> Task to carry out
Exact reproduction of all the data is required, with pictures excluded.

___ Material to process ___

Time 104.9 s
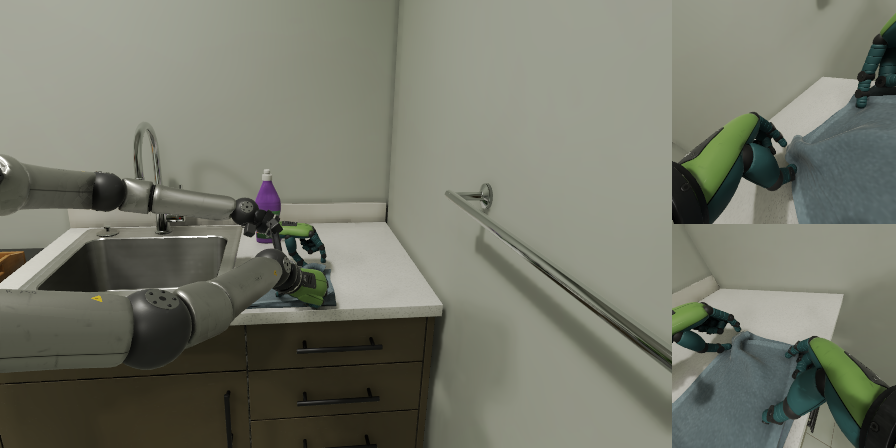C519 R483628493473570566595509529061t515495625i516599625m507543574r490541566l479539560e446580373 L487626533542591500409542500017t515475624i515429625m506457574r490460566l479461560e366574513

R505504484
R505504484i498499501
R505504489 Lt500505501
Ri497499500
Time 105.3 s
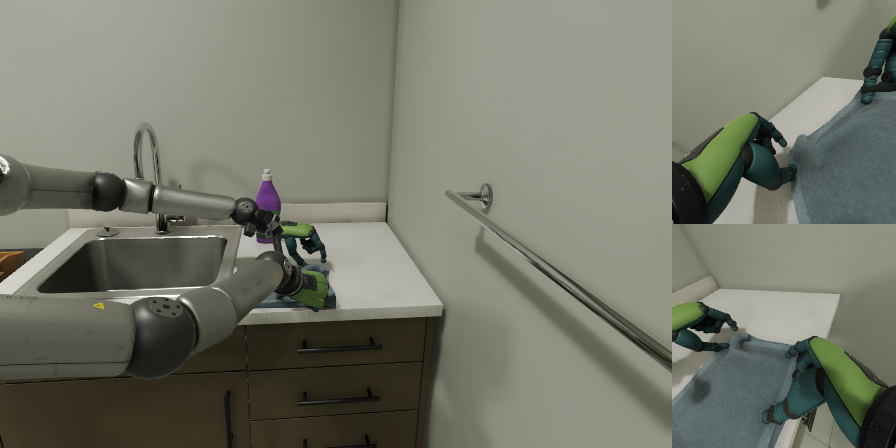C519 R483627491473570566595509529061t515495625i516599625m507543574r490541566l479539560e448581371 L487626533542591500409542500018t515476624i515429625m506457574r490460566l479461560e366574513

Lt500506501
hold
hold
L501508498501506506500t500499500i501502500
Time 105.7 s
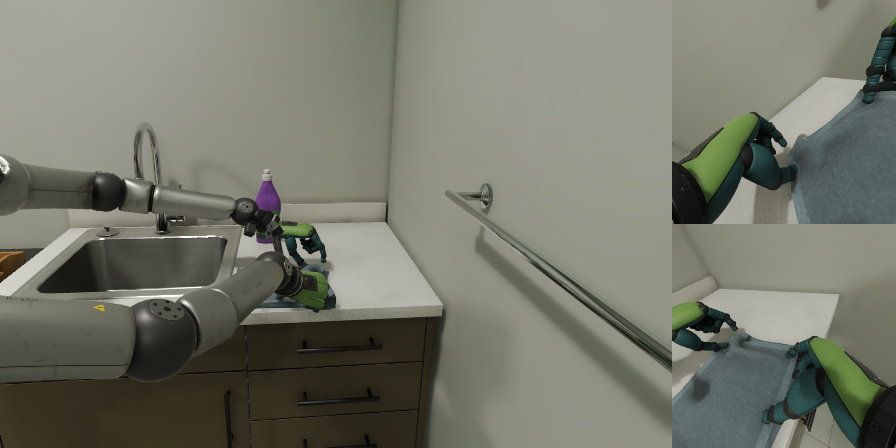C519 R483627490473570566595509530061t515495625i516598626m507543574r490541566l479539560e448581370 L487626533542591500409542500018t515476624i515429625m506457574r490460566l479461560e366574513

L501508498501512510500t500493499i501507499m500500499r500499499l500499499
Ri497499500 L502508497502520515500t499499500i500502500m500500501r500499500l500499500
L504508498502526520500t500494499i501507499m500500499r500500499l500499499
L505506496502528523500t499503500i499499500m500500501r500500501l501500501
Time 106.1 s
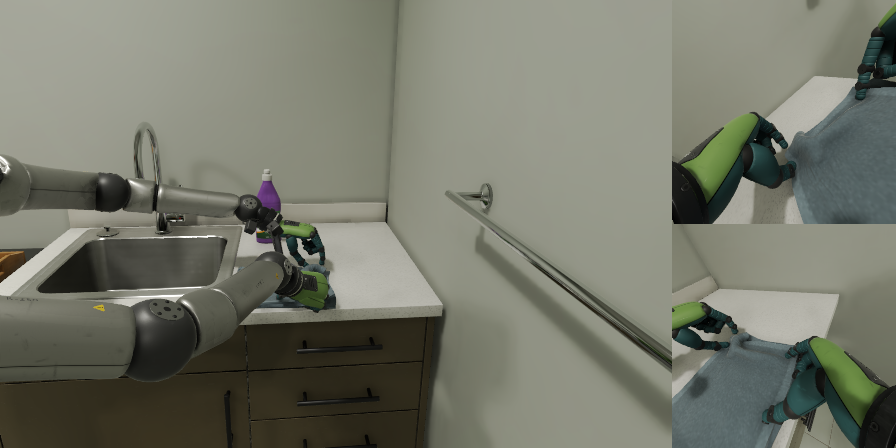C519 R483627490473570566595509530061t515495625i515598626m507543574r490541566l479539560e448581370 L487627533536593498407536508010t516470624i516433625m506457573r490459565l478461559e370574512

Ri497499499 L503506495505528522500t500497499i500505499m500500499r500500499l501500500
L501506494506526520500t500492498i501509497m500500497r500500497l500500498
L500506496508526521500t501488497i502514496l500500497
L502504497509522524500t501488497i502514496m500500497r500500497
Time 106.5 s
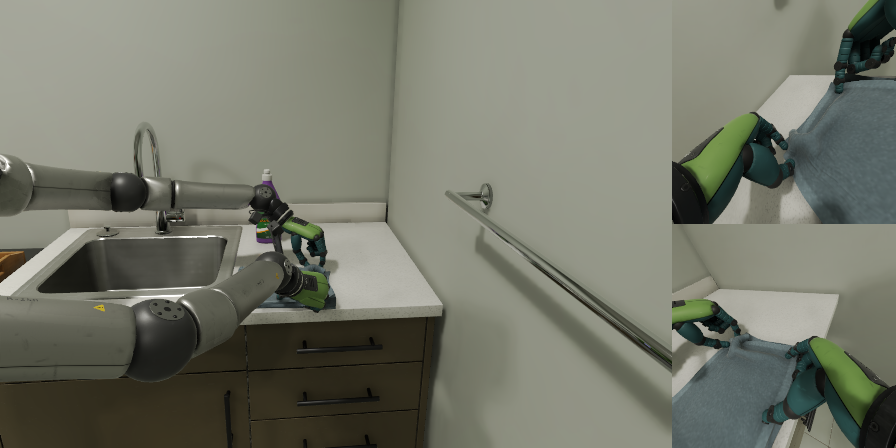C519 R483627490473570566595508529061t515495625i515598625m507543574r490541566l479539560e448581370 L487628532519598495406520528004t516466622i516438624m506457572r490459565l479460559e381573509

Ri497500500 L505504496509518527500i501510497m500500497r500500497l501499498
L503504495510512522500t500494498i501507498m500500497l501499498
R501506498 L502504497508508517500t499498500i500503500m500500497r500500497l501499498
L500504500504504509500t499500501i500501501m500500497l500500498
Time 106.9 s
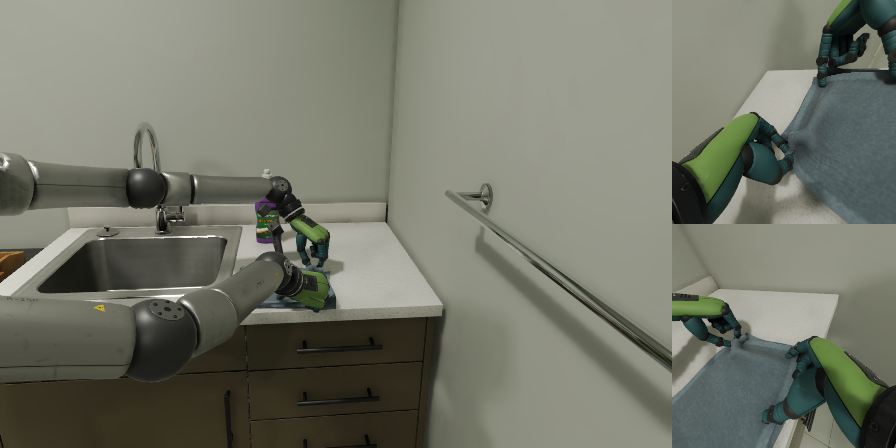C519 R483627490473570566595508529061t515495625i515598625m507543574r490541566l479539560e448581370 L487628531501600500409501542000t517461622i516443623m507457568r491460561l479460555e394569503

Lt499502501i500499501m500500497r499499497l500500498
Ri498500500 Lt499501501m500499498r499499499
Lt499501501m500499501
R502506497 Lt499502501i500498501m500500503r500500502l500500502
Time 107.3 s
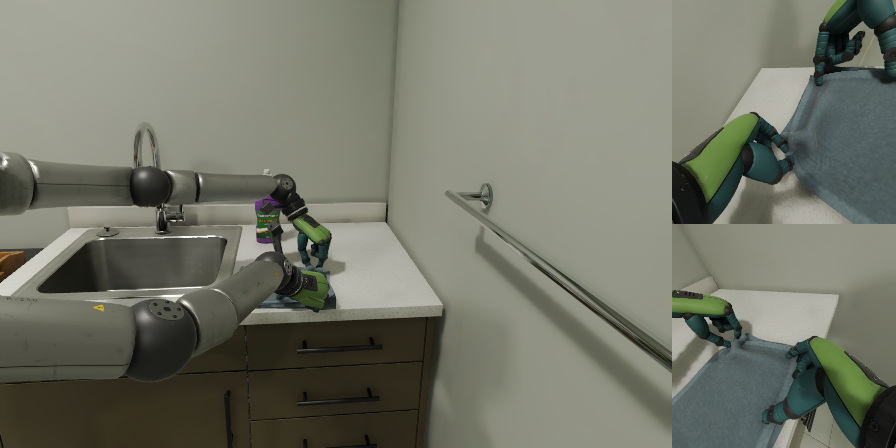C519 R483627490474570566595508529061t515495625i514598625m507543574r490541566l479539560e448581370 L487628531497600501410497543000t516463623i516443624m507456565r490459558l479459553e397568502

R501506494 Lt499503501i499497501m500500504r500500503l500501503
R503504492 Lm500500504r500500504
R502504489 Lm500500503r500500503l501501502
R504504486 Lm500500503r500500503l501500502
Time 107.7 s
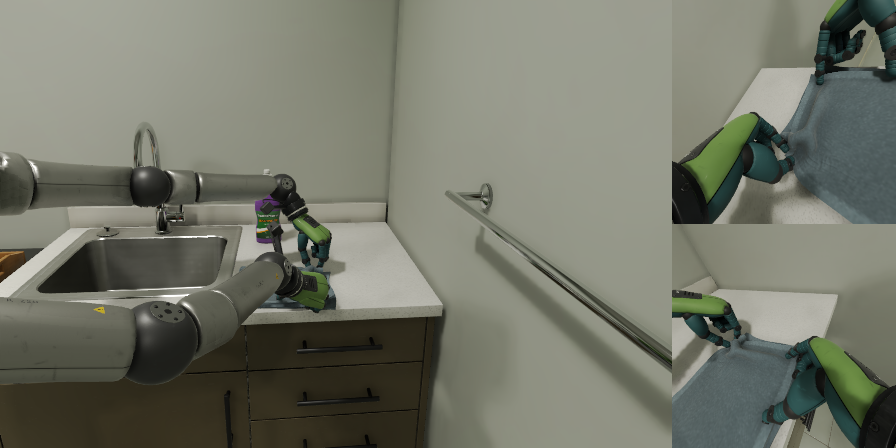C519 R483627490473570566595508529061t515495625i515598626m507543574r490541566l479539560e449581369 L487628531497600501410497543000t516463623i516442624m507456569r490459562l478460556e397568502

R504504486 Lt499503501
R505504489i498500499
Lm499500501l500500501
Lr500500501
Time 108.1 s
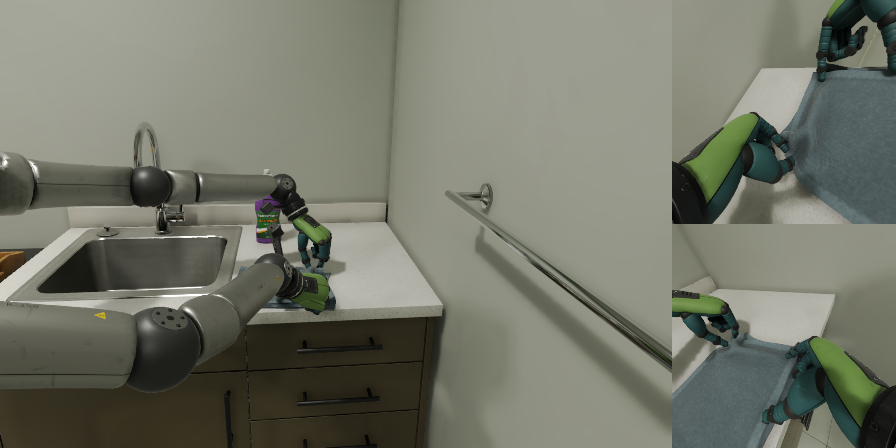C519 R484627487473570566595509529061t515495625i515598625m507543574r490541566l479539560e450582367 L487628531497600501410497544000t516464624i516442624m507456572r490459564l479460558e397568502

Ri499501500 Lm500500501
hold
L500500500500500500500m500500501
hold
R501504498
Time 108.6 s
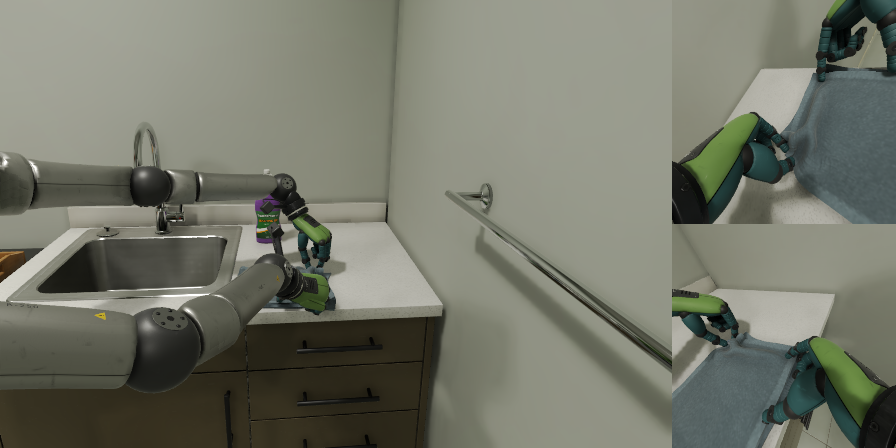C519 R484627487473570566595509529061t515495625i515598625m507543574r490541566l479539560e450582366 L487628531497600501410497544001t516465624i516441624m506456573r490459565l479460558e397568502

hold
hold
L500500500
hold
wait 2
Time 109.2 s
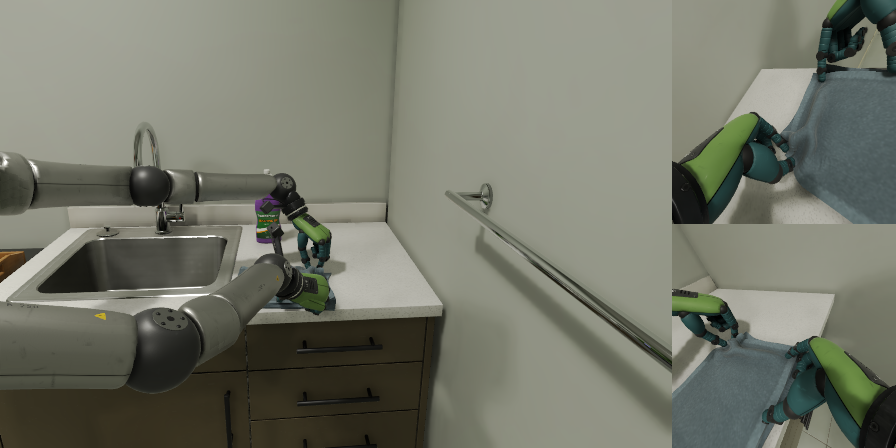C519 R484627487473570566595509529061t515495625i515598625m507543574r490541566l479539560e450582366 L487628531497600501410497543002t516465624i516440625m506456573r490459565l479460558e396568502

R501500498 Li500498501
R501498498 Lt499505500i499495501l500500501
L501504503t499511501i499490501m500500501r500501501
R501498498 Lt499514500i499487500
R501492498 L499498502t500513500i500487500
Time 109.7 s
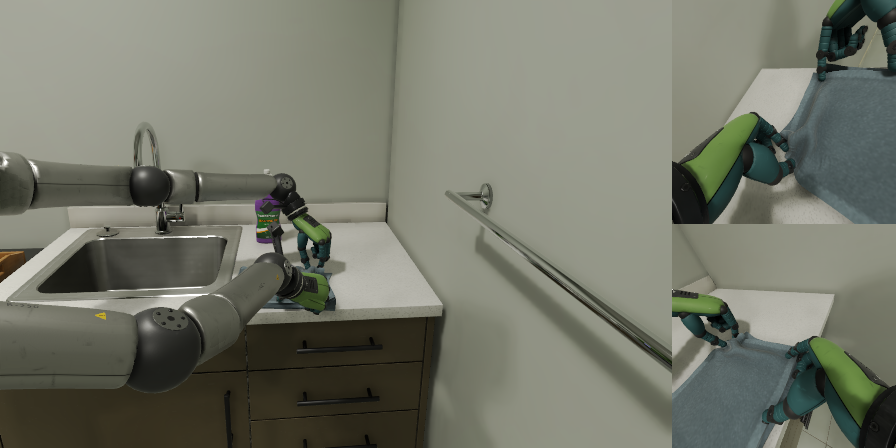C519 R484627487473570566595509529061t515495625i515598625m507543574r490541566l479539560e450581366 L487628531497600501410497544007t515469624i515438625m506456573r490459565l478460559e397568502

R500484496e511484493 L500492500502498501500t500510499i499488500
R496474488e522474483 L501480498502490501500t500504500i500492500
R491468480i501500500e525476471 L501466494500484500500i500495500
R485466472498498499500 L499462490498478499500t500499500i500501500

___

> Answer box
Time 104.9 s
C519 R483628493473570566595509529061t515495625i516599625m507543574r490541566l479539560e446580373 L487626533542591500409542500017t515475624i515429625m506457574r490460566l479461560e366574513

R505504484
R505504484i498499501
R505504489 Lt500505501
Ri497499500
Time 105.3 s
C519 R483627491473570566595509529061t515495625i516599625m507543574r490541566l479539560e448581371 L487626533542591500409542500018t515476624i515429625m506457574r490460566l479461560e366574513

Lt500506501
hold
hold
L501508498501506506500t500499500i501502500
Time 105.7 s
C519 R483627490473570566595509530061t515495625i516598626m507543574r490541566l479539560e448581370 L487626533542591500409542500018t515476624i515429625m506457574r490460566l479461560e366574513

L501508498501512510500t500493499i501507499m500500499r500499499l500499499
Ri497499500 L502508497502520515500t499499500i500502500m500500501r500499500l500499500
L504508498502526520500t500494499i501507499m500500499r500500499l500499499
L505506496502528523500t499503500i499499500m500500501r500500501l501500501
Time 106.1 s
C519 R483627490473570566595509530061t515495625i515598626m507543574r490541566l479539560e448581370 L487627533536593498407536508010t516470624i516433625m506457573r490459565l478461559e370574512

Ri497499499 L503506495505528522500t500497499i500505499m500500499r500500499l501500500
L501506494506526520500t500492498i501509497m500500497r500500497l500500498
L500506496508526521500t501488497i502514496l500500497
L502504497509522524500t501488497i502514496m500500497r500500497
Time 106.5 s
C519 R483627490473570566595508529061t515495625i515598625m507543574r490541566l479539560e448581370 L487628532519598495406520528004t516466622i516438624m506457572r490459565l479460559e381573509

Ri497500500 L505504496509518527500i501510497m500500497r500500497l501499498
L503504495510512522500t500494498i501507498m500500497l501499498
R501506498 L502504497508508517500t499498500i500503500m500500497r500500497l501499498
L500504500504504509500t499500501i500501501m500500497l500500498
Time 106.9 s
C519 R483627490473570566595508529061t515495625i515598625m507543574r490541566l479539560e448581370 L487628531501600500409501542000t517461622i516443623m507457568r491460561l479460555e394569503

Lt499502501i500499501m500500497r499499497l500500498
Ri498500500 Lt499501501m500499498r499499499
Lt499501501m500499501
R502506497 Lt499502501i500498501m500500503r500500502l500500502
Time 107.3 s
C519 R483627490474570566595508529061t515495625i514598625m507543574r490541566l479539560e448581370 L487628531497600501410497543000t516463623i516443624m507456565r490459558l479459553e397568502

R501506494 Lt499503501i499497501m500500504r500500503l500501503
R503504492 Lm500500504r500500504
R502504489 Lm500500503r500500503l501501502
R504504486 Lm500500503r500500503l501500502
Time 107.7 s
C519 R483627490473570566595508529061t515495625i515598626m507543574r490541566l479539560e449581369 L487628531497600501410497543000t516463623i516442624m507456569r490459562l478460556e397568502

R504504486 Lt499503501
R505504489i498500499
Lm499500501l500500501
Lr500500501
Time 108.1 s
C519 R484627487473570566595509529061t515495625i515598625m507543574r490541566l479539560e450582367 L487628531497600501410497544000t516464624i516442624m507456572r490459564l479460558e397568502

Ri499501500 Lm500500501
hold
L500500500500500500500m500500501
hold
R501504498
Time 108.6 s
C519 R484627487473570566595509529061t515495625i515598625m507543574r490541566l479539560e450582366 L487628531497600501410497544001t516465624i516441624m506456573r490459565l479460558e397568502

hold
hold
L500500500
hold
wait 2
Time 109.2 s
C519 R484627487473570566595509529061t515495625i515598625m507543574r490541566l479539560e450582366 L487628531497600501410497543002t516465624i516440625m506456573r490459565l479460558e396568502

R501500498 Li500498501
R501498498 Lt499505500i499495501l500500501
L501504503t499511501i499490501m500500501r500501501
R501498498 Lt499514500i499487500
R501492498 L499498502t500513500i500487500
Time 109.7 s
C519 R484627487473570566595509529061t515495625i515598625m507543574r490541566l479539560e450581366 L487628531497600501410497544007t515469624i515438625m506456573r490459565l478460559e397568502

R500484496e511484493 L500492500502498501500t500510499i499488500
R496474488e522474483 L501480498502490501500t500504500i500492500
R491468480i501500500e525476471 L501466494500484500500i500495500
R485466472498498499500 L499462490498478499500t500499500i500501500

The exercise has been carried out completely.